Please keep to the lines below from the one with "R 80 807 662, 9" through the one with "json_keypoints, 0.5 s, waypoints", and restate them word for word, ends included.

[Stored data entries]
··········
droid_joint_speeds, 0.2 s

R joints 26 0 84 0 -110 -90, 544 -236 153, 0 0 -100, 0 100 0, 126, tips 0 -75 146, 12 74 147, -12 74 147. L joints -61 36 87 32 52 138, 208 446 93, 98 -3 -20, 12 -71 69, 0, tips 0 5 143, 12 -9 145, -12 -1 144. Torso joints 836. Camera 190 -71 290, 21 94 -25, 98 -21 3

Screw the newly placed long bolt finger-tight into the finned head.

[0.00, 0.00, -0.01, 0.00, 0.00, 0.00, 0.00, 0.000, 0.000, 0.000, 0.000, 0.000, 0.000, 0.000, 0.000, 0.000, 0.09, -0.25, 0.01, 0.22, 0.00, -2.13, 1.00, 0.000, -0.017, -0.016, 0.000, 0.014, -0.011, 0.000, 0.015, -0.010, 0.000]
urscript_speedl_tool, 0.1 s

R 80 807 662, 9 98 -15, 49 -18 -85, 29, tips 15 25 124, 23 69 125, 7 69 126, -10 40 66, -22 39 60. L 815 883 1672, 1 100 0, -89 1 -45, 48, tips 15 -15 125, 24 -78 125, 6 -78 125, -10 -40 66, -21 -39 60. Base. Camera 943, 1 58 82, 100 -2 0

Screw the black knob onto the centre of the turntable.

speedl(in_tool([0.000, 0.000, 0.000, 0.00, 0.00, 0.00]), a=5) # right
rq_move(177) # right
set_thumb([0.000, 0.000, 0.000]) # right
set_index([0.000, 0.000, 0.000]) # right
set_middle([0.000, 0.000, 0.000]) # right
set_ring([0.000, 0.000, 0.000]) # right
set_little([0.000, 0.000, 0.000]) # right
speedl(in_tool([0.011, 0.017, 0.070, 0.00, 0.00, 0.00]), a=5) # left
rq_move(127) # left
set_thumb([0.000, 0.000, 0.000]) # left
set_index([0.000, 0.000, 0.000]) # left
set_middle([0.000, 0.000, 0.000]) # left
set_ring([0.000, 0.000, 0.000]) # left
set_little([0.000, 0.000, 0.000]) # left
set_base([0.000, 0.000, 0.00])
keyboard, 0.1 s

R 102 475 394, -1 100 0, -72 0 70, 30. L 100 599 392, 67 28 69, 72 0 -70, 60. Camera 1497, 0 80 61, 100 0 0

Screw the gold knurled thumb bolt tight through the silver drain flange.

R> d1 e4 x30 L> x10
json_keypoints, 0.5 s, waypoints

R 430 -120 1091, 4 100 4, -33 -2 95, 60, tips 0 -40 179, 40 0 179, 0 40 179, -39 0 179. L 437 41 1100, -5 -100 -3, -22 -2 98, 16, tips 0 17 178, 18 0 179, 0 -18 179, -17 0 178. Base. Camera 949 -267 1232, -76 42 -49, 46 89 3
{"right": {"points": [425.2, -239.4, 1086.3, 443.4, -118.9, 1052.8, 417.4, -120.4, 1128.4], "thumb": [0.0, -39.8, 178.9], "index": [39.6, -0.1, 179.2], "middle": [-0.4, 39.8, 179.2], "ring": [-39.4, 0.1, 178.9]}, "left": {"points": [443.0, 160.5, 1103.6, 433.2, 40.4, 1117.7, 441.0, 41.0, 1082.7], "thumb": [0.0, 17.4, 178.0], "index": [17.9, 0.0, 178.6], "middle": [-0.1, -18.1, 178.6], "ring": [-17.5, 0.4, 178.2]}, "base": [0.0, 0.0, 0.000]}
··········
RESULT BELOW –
R 80 807 662, 9 98 -15, 49 -18 -85, 29, tips 15 25 124, 23 69 125, 7 69 126, -10 40 66, -22 39 60. L 815 883 1672, 1 100 0, -89 1 -45, 48, tips 15 -15 125, 24 -78 125, 6 -78 125, -10 -40 66, -21 -39 60. Base. Camera 943, 1 58 82, 100 -2 0

Screw the black knob onto the centre of the turntable.

speedl(in_tool([0.000, 0.000, 0.000, 0.00, 0.00, 0.00]), a=5) # right
rq_move(177) # right
set_thumb([0.000, 0.000, 0.000]) # right
set_index([0.000, 0.000, 0.000]) # right
set_middle([0.000, 0.000, 0.000]) # right
set_ring([0.000, 0.000, 0.000]) # right
set_little([0.000, 0.000, 0.000]) # right
speedl(in_tool([0.011, 0.017, 0.070, 0.00, 0.00, 0.00]), a=5) # left
rq_move(127) # left
set_thumb([0.000, 0.000, 0.000]) # left
set_index([0.000, 0.000, 0.000]) # left
set_middle([0.000, 0.000, 0.000]) # left
set_ring([0.000, 0.000, 0.000]) # left
set_little([0.000, 0.000, 0.000]) # left
set_base([0.000, 0.000, 0.00])
keyboard, 0.1 s

R 102 475 394, -1 100 0, -72 0 70, 30. L 100 599 392, 67 28 69, 72 0 -70, 60. Camera 1497, 0 80 61, 100 0 0

Screw the gold knurled thumb bolt tight through the silver drain flange.

R> d1 e4 x30 L> x10
json_keypoints, 0.5 s, waypoints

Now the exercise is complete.